Questions about a Sheriff Sale ...... - Posted by IB (NJ)

Posted by BrianG (HouTx) on February 27, 2002 at 09:40:28:

I have no experience in NJ as I am in TX, but this is my understanding of how the sheriff sales work in Texas. Somebody PLEASE correct me if I am wrong!

The auction you describe is a judical judgement auction. It Texas, the judgement is a lower priority lien. Yhus when you buy the judgement, all liens in place before the judgement date are still in place and NOT wiped away. You will, however, own the property, but it is still “subject to” all the previous liens. In Texas, I do not think you need to foreclose to get the property after buying the judgement.

The only way I see of making money off these sales is when the total values of all liens and other costs is less then the value of the property (ie: ARV - liens - judgement cost - back taxes - repairs - profit > 0).

I am also curious if the “due on sale” clause will be triggered? I feel it would be, however.

Disclaimer: I am not a lawyer nor do I play on on TV. Consult your own lawyer for specifics in your state.

Questions about a Sheriff Sale … - Posted by IB (NJ)

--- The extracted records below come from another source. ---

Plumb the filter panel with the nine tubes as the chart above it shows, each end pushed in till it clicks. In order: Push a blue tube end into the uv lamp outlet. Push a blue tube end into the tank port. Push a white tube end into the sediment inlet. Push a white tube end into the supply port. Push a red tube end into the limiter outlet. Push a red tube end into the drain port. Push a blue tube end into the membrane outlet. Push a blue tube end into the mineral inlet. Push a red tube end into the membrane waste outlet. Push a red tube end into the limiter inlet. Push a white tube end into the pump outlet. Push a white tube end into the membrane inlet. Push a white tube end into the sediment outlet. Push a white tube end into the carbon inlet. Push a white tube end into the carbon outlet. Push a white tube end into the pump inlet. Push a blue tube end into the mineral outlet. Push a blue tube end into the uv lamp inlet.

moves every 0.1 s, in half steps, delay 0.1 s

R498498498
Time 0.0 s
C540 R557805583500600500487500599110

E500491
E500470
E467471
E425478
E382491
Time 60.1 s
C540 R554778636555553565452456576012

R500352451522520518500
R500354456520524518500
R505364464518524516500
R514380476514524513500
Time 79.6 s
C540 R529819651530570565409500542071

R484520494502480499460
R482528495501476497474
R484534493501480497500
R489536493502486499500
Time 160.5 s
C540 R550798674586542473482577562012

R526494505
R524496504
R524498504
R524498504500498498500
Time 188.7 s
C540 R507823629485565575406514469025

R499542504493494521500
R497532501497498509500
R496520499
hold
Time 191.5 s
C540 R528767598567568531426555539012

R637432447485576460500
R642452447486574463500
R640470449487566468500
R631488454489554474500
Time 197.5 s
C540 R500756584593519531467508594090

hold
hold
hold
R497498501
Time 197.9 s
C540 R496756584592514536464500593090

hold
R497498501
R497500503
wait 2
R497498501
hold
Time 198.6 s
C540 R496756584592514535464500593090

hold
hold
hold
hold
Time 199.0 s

Posted by IB (NJ) on February 26, 2002 at 15:43:02:

that I attended:

A property goes up for auction at a sheriff sale. The woman (auctioneer) announces that the judgement by the plaintiff is $149,900. She also announces that bidder will be responsible for a $531,000 first mortgage (I later found out that it was a $1,000,000 piece of commercial property in one of the “better” neighborhoods) that’s attached to the property. She then starts the bid. A couple of bidders, possibly ignorant of the process, started bidding against each other, for the property. In the middle of the bidding war, one of the seasoned guys (who was NOT participating in the bidding) yells out a question to the auctioneer “YOU SAID THAT THE BIDDER IS RESPONSIBLE FOR THE $531,000 FIRST MORTGAGE, RIGHT?”. The woman confirms “yes”. But by that time one of the bidders had just submitted a $170k bid and won soon afterwards. Afterwards, the seasoned guys and his team seemed to be consoling the guy who won the bid outside as I heard them (faintly) explain to the guy that he wouldn’t have to pay the $531,000 for some reason or another. Would someone explain this?

I was thinking that the successful bidder now owns the second mortgage but can’t really do anything with it unless the owners of the property (the defendant) start falling behind on the first mortgage. At that point, the holder of the second would still have to go to the auction (when the first starts foreclosure proceedings) and be ready to protect his position. Am I understanding this correctly?

What would be the pros and cons of him buying the second?